There are numerous paths all over the island, some efficiently maintained by the tubby highland cattle as they wander unshod across the trails; but a very popular walk takes one for ten spectacularly beautiful miles around the south, from the ferry terminal, encompassing Balliemore Farm, a tea garden on the Gylen peninsula, and the ruined castle of the same name.

So off we set, soon joined for a short while by a mini wild cat look alike, past Balliemore farm with its well stocked shop selling locally made foods, following the signs for the castle and the encouraging notices drawing us towards the Kerrera Tea Garden, bolstered by its reputation that preceded it.

By the time we got there we were quite ready for the refreshments that awaited us, lemon drizzle and chocolate fudge cake, and cups of tea, overlooking the ocean to the south.

Then we took the track off to the castle, past the confused sheep, and spent the next hour imagining what it must have been like to live in the castle from its completion in 1582 until the resident Royalist troops, who had been imprisoned and under siege of the Covenanting Troops in 1647, surrendered.
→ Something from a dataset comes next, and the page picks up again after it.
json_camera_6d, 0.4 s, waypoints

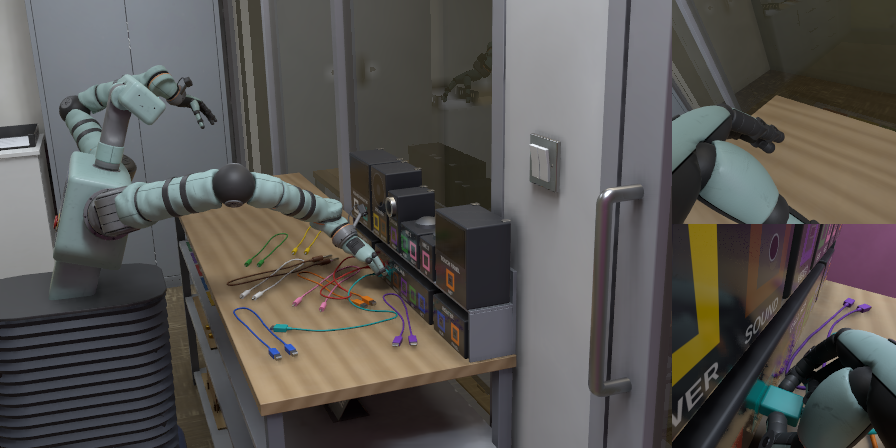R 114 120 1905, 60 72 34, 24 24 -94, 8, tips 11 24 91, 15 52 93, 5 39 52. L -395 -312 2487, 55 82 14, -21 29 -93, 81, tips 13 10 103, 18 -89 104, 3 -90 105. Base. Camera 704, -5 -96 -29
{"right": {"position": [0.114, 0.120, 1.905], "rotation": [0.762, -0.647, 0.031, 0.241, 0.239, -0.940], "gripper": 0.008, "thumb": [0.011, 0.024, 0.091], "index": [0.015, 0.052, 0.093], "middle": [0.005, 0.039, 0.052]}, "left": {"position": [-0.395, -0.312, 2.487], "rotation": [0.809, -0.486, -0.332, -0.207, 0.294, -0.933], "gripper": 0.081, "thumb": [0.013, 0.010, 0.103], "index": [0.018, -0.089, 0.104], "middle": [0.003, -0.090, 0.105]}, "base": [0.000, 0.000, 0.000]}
Just 65 years of occupation in this stunning location.

Otherwise known as Duncan’s Fort and the Castle of Fountains, Gylen was built in the Scottish Baronial style to the highest standards of the time (many discovered and researched in the recent restorations) by Duncan MacDougall, 16th Chief of the Clan.

Today, as always, the main entrance is through the originally arched doorway enclosed with a heavy wooden door and an inner grille held in place by a draw bar. Passing along a passage way takes us to a small rear courtyard and a vaulted storeroom on the right. The main stairway leads up to three further floors with one room on each and then a separate staircase goes up to the cap house, where Rob and I would have had our bedroom!
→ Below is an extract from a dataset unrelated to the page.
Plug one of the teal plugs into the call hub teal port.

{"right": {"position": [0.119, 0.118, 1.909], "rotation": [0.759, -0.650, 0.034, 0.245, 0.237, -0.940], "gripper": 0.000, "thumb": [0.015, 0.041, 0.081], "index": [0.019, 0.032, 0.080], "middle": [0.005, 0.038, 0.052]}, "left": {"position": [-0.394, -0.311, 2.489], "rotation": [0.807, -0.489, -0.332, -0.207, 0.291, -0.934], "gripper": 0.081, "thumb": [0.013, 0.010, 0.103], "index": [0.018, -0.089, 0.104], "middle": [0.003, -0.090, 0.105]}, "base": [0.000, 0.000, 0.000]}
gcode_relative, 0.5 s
Each room had a big fireplace and windows on all walls, which were originally wooden framed with horizontal metal bars and upper leaded lights. In this castle the solar was on the second floor and is where I would have spent most of my time, with the children, providing some education, plus playing games and making the arrangements required to run the castle and maintain our status and position within the clan. Who am I kidding, I’d just as likely have been peeling neaps and tatties for supper down in the kitchen.
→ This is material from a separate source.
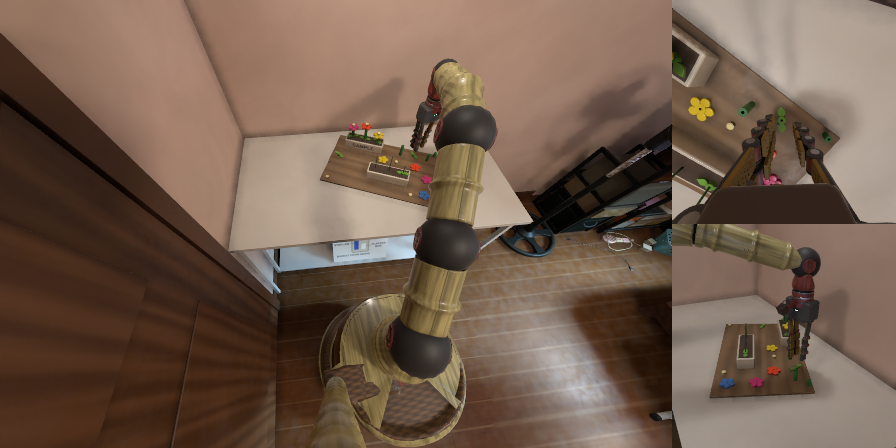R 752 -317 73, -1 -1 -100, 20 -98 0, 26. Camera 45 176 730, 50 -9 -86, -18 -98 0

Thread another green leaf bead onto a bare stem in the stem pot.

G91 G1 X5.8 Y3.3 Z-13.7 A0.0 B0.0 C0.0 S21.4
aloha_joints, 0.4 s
We could have been forgiven for thinking we were safe from the political and religious turmoil of the 17th century, the to-ing and fro-ing of power between the Royalist Scots, the Presbyterian politicians and their Covenanting supporters and the English Government, well documented via Google; so that if a battle was to be fought it would not reach within the confines of the castle walls, but despite the fortification of the residence there was one commodity that needed to be supplemented outside the castle, that led to its eventual downfall and that was, water or the lack of it. The name ‘castle of fountains’ must refer to springs without as well as within the walls since the lack of sufficient water indoors brought about the surrender of the clan who were then all massacred by the Covenanting Troops, all bar one, the child John MacDougall, 19th Chief of the clan. His home was then set alight, the mighty timbers of the floors and roof caved in. It has been a ruin ever since. What a tragedy.

Today the castle is protected from further decay and visited by thousands of walkers each year, but only the ravens and pigeons live there, along with passing sheep, seeking shelter in the storeroom.

Fortified by our sugary snack the rest of the walk was covered in comfort and took in views to the west, up the Sound of Mull and northwards towards Fort William and Ben Nevis, delights in store for us next year.